Sugar and ethanol conversion of recovered whole and degermed corn kernel fibers pretreated with sodium carbonate

Authors: Garcia-Negron, Valerie; Johnston, David

Submitted to: Fermentation
Publication Type: Peer Reviewed Journal
Publication Acceptance Date: 1/14/2026
Publication Date: 1/21/2026
Citation: Garcia-Negron, V., Johnston, D. 2026. Sugar and ethanol conversion of recovered whole and degermed corn kernel fibers pretreated with sodium carbonate. Fermentation. https://doi.org/10.3390/fermentation12010061.
DOI: https://doi.org/10.3390/fermentation12010061

Interpretive Summary: Corn, a starch-rich biomass, is the principal source for producing ethanol fuel via the conversion of fermentable sugars. Corn fiber is a by-product of corn-ethanol processes that can be recycled into the process with whole corn for production of additional ethanol with no significant process changes; however, corn fiber needs to first be treated to help release the sugars it contains.
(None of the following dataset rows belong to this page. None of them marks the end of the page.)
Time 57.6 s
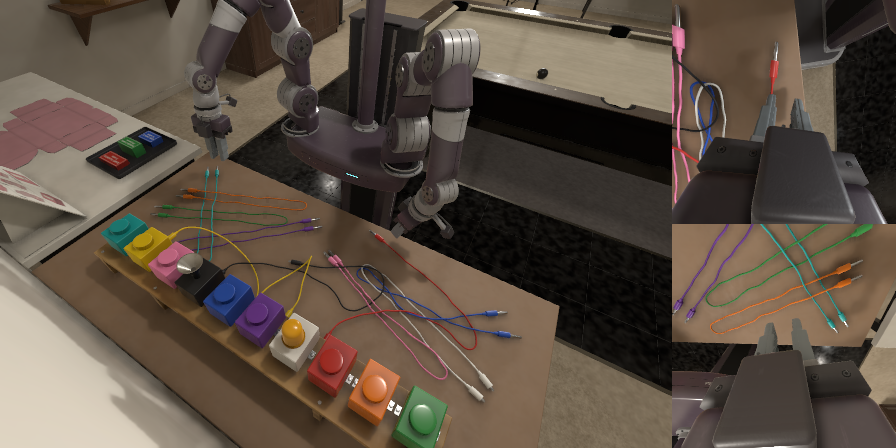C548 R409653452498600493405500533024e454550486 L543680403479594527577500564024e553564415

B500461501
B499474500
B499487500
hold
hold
In this work whole and degermed corn kernel fiber was pretreated with sodium carbonate and subjected to hydrolysis and fermentation for 72 hours. Results shows a total sugar conversion of 70% specifically for the pretreated corn kernel fibers. Mixtures of corn fiber and corn containing 10 and 20% solids were fermented producing sugars and maintaining consistent ethanol yield. Results indicate that the conversion of recovered fibers are similar for both degermed and whole corn kernels. Moreover, incorporating the recovered pretreated fiber can decrease processing costs in existing corn ethanol facilities.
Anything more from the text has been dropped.